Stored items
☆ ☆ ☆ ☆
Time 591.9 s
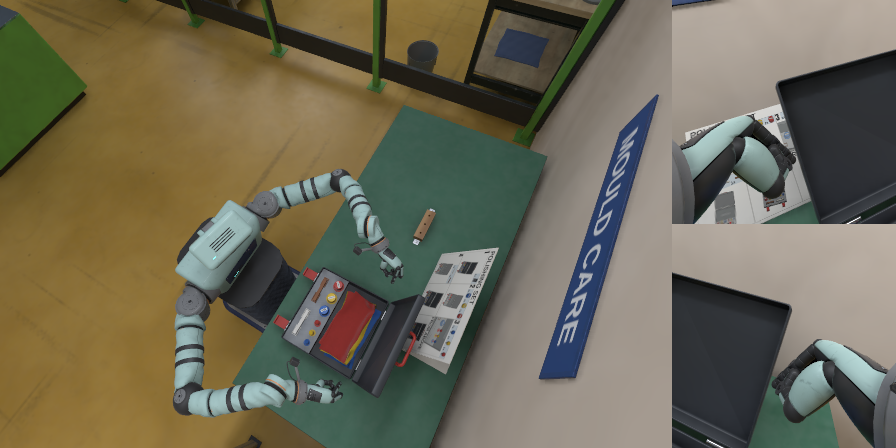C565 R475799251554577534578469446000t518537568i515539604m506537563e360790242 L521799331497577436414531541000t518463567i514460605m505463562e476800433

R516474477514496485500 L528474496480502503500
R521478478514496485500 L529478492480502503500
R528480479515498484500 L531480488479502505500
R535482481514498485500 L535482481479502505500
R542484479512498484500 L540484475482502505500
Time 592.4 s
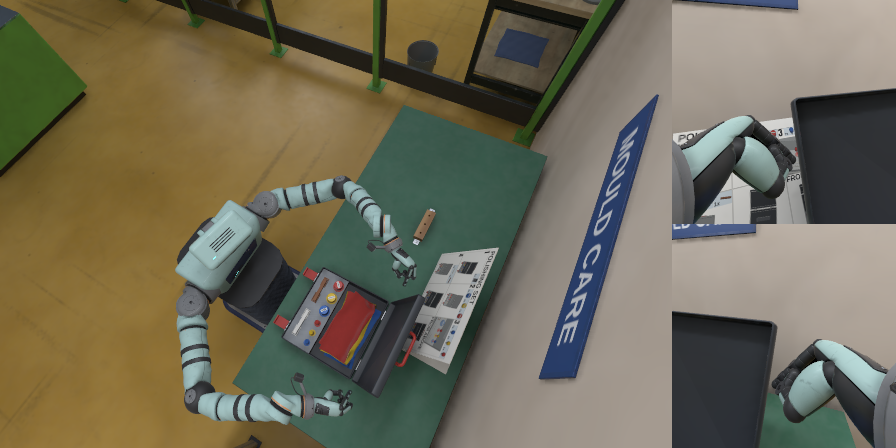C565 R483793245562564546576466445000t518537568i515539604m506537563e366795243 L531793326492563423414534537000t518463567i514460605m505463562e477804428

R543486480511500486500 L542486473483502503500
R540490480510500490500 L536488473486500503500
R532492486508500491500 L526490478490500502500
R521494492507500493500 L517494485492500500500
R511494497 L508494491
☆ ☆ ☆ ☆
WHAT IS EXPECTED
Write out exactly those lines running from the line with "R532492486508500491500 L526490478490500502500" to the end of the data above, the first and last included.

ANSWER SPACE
R532492486508500491500 L526490478490500502500
R521494492507500493500 L517494485492500500500
R511494497 L508494491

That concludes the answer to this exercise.